Hydrocyclone model. To complete the mass balance of precipitation along the seed classification contour, a hydrocyclone model proposed by Nageswararao was applied. The model was used to estimate classification size of the hydrocyclone:

$$ d_{50}=K_{D0}D_c^{0,35}\bigg(\frac{D_0}{D_c}\bigg)^{0,52} \bigg(\frac{D_u}{D_c}\bigg)^{-0,50}\bigg(\frac{D_i}{D_c}\bigg)^{0,20} \bigg(\frac{L_c}{D_c}\bigg)^{0,20} \theta^{0,15}\bigg(\frac{H}{D_c}\bigg)^{-0,22} \lambda^{0,93}\tag*{(10)} $$

where KD0  is the correction factor for the classification size; Dc, Di, Do, Du are diameters of the cyclone, inlet, vortex finder and spigot, respectively, m; Lc is the length of cylindrical section of the cyclone, m; H is the hydraulic head, m; θ is the center angle of the conical section of the cyclone, deg; l is the hindered settling ratio, calculated by the following formula:

$$ \lambda=\frac{8,05 \cdot10^{1,82C_V}}{(1-C_V)^2}, \tag*{(11)} $$

where CV is the volumetric fraction of feed solids.

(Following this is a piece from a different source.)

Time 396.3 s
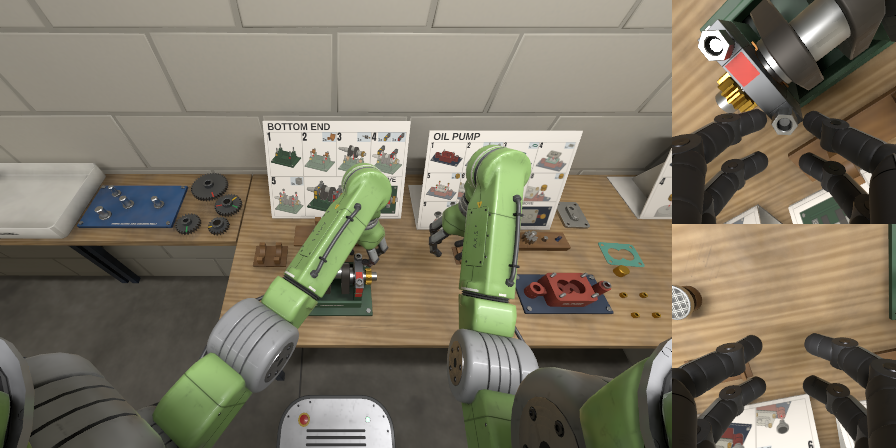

The part of the liquid, discharged through the cone of the hydrocyclone (recovery of liquid to underflow), is calculated by the following formula:

$$ R_f=K_{w0}\big(\frac{D_0}{D_c}\big)^{-1,19}\big(\frac{D_u}{D_c}\big)^{2,40}\big(\frac{D_i}{D_c}\big)^{0,5}\big(\frac{L_c}{D_c}\big)^{0,22} \theta^{-0,24}\big(\frac{H}{D_c}\big)^{-0,53} \lambda^{0,27} \tag*{(12)} $$

where Kw0 is the correction factor.

Fractional efficiency of particle capture was calculated using Whiten equation [2]:


$$ y_i=1-\frac{\exp (\alpha)-1}{\exp (\alpha \omega_ *L_i/d_{50})+\exp (\alpha)-2}(1+\omega \omega_*L_i/d_{50}), \tag*{(13)} $$

where a, ω, ω* are adjustable constants.

Oscillation character. There are different explanations for regular PSD fluctuations in seed-recycle precipitation circuits. Some authors point to the randomness of the process and fractal structure or roughness of the particles [28]; others associate the fluctuations with hydrate classifiers, which can cause PSD oscillations due to accumulation of aluminum hydroxide in the amounts, comparable to the solids amount in the precipitators [6]. The latter case, known in the theory of automatic control as a transport lag, under certain conditions can cause oscillations in the system, including non-damping ones. However, it does not explain the occurrence of a strong oscillatory process in crystallization circuits at UAZ, where seed classifiers are not used, and at BAZ, where aluminum hydroxide is not classified at all.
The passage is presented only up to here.